= Muhammad Sherin =

Islamic scholar of Qadiriyya Chishti Silsila

Muhammad Sherin (Pashto:محمد شیرین), also known as Marghuzar Babaji, was a Sufi Pir and Islamic scholar of the Qadiriyya and Chishti orders.

He was born in 1933 in Talash, Dir to Ghulam Muhammad. His grandfather Hasan Khan was the disciple of Akhund of Swat. He remained the disciple of Abdul Hadi (Shah Mansur), Maulana Khan Bahadar (Martung Babaji), Maulana Sirajul Yum (Gharai Babaji), Maulana Zardad Babaji (Mingora) and Maulana Rahimullah (Mingora). Later in life, Sherin had two daughters.

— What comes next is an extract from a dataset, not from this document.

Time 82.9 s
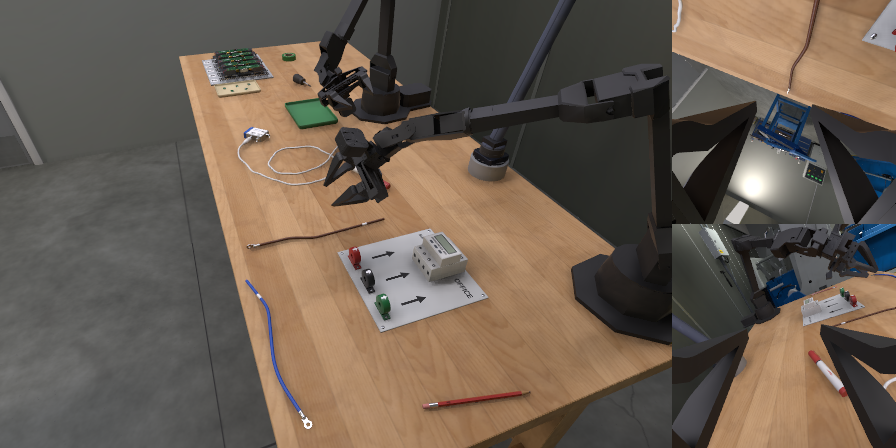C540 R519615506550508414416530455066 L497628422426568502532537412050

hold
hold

Muhanmmad Sherin stayed in the cave of Akhund of Swat near the town Marghuzar, a cave where Saidu Baba used to stay and pray, for nearly 17 years. He settled in a mosque near Marghuzar where large numbers of his disciples visited him and received spiritual education.

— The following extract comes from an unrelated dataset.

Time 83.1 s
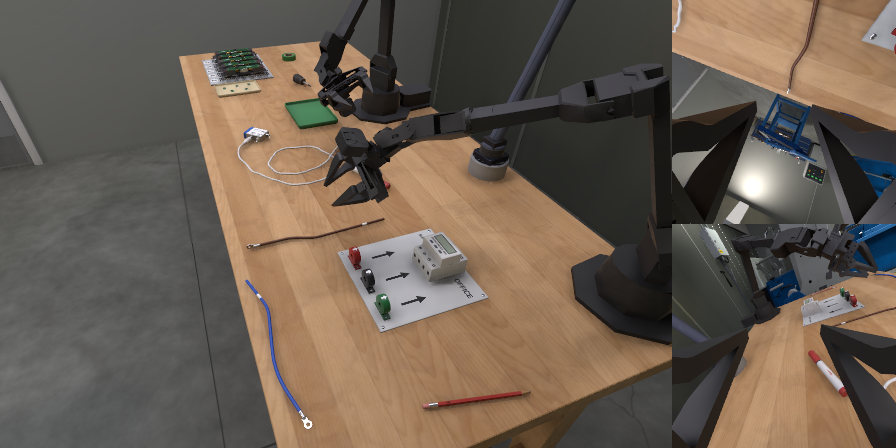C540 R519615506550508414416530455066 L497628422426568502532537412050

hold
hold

Muhammad Sherin performed Hajj four times, as well as several Umrahs. He also visited the tombs of Tamim al-Ansari and Jubair. Before sitting in a Chillah he used to work as labour in the construction roads in Swat. He visited India with his brothers to earn their livelihood, and visited Afghanistan in 1997 where he called on religious scholars.